Commonwealth of Kentucky Court of Appeals
Mar 17, 2017
NO. 2016-CA-001132-ME (Ky. Ct. App. Mar. 17, 2017)

Opinion

NO. 2016-CA-001132-ME

03-17-2017

WILBUR GROSS; AND JOY ANN GROSS APPELLANTS v.

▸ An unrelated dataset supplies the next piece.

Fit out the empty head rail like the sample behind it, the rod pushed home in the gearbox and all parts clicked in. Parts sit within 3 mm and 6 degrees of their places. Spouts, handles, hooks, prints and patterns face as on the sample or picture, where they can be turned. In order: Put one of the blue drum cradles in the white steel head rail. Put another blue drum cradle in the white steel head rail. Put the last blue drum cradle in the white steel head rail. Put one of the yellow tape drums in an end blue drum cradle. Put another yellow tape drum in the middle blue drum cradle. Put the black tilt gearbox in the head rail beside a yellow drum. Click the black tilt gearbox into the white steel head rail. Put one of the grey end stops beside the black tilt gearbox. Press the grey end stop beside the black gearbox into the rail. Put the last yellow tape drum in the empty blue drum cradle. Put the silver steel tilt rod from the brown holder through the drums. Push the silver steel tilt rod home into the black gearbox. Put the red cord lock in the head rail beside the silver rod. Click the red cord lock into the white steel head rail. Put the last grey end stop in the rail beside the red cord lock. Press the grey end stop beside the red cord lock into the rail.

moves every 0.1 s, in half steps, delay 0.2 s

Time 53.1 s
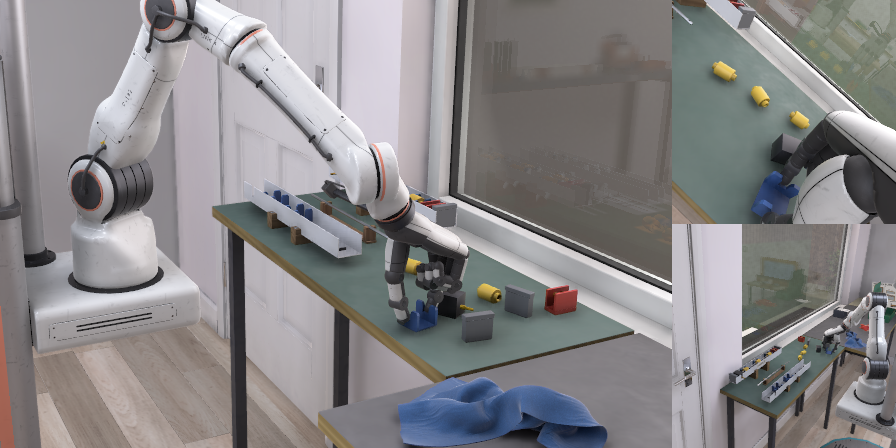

JAMES NICK HERRINGTON; ELIZABETH GROSS; ROGER SLADE; AND SHELLEY SLADE APPELLEES

BRIEF FOR APPELLANTS: James P. Brannon Paris, Kentucky BRIEF FOR APPELLEES: William J. Verax, IV Cynthiana, Kentucky


NOT TO BE PUBLISHED APPEAL FROM HARRISON FAMILY COURT
HONORABLE HEATHER FRYMAN, JUDGE
ACTION NO. 15-CI-00224 OPINION
AFFIRMING

** ** ** ** **

BEFORE: KRAMER, CHIEF JUDGE; MAZE AND STUMBO, JUDGES. KRAMER, CHIEF JUDGE: Wilbur and Joy Ann Gross, appeal from the July 1, 2016 order of the Harrison Family Court denying their petition to be declared de facto custodians and awarding sole custody of the minor child, A.L.G., to appellees, Roger and Shelley Slade. After careful consideration, we affirm.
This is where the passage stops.